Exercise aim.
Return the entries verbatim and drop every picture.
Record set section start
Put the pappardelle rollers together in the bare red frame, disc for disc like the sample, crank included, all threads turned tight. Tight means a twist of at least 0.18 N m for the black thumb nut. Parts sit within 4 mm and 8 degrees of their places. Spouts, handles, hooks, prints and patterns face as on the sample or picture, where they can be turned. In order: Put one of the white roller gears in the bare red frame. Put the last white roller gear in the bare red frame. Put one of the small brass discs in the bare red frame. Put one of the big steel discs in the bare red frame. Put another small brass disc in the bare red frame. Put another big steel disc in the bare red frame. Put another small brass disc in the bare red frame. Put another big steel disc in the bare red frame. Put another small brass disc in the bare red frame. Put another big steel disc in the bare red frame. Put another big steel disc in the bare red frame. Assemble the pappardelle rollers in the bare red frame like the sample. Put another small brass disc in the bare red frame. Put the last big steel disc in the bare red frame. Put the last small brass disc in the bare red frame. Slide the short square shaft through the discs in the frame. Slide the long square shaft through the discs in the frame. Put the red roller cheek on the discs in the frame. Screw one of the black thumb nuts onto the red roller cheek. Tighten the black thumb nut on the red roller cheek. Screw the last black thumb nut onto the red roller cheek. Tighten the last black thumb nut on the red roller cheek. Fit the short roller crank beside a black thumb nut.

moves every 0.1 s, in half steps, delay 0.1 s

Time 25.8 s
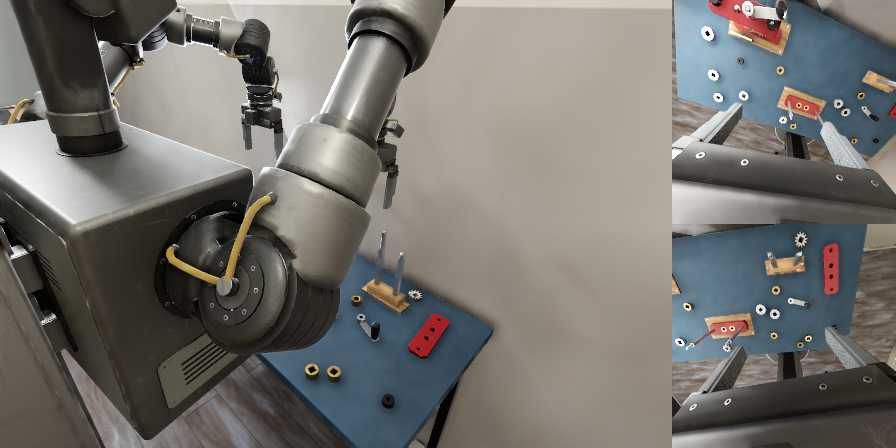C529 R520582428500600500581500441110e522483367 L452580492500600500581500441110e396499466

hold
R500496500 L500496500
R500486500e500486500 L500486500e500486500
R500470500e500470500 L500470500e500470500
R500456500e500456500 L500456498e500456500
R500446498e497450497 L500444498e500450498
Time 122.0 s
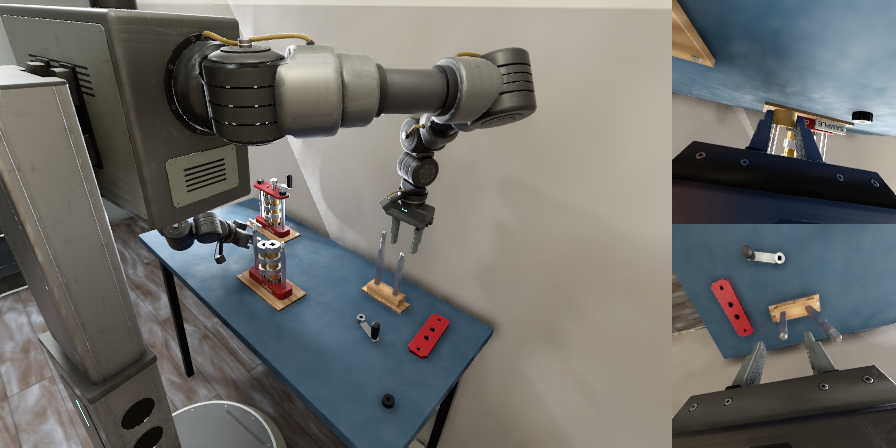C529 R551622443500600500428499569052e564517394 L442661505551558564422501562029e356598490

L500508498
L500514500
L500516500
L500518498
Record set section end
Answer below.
Put the pappardelle rollers together in the bare red frame, disc for disc like the sample, crank included, all threads turned tight. Tight means a twist of at least 0.18 N m for the black thumb nut. Parts sit within 4 mm and 8 degrees of their places. Spouts, handles, hooks, prints and patterns face as on the sample or picture, where they can be turned. In order: Put one of the white roller gears in the bare red frame. Put the last white roller gear in the bare red frame. Put one of the small brass discs in the bare red frame. Put one of the big steel discs in the bare red frame. Put another small brass disc in the bare red frame. Put another big steel disc in the bare red frame. Put another small brass disc in the bare red frame. Put another big steel disc in the bare red frame. Put another small brass disc in the bare red frame. Put another big steel disc in the bare red frame. Put another big steel disc in the bare red frame. Assemble the pappardelle rollers in the bare red frame like the sample. Put another small brass disc in the bare red frame. Put the last big steel disc in the bare red frame. Put the last small brass disc in the bare red frame. Slide the short square shaft through the discs in the frame. Slide the long square shaft through the discs in the frame. Put the red roller cheek on the discs in the frame. Screw one of the black thumb nuts onto the red roller cheek. Tighten the black thumb nut on the red roller cheek. Screw the last black thumb nut onto the red roller cheek. Tighten the last black thumb nut on the red roller cheek. Fit the short roller crank beside a black thumb nut.

moves every 0.1 s, in half steps, delay 0.1 s

Time 25.8 s
C529 R520582428500600500581500441110e522483367 L452580492500600500581500441110e396499466

hold
R500496500 L500496500
R500486500e500486500 L500486500e500486500
R500470500e500470500 L500470500e500470500
R500456500e500456500 L500456498e500456500
R500446498e497450497 L500444498e500450498
Time 122.0 s
C529 R551622443500600500428499569052e564517394 L442661505551558564422501562029e356598490

L500508498
L500514500
L500516500
L500518498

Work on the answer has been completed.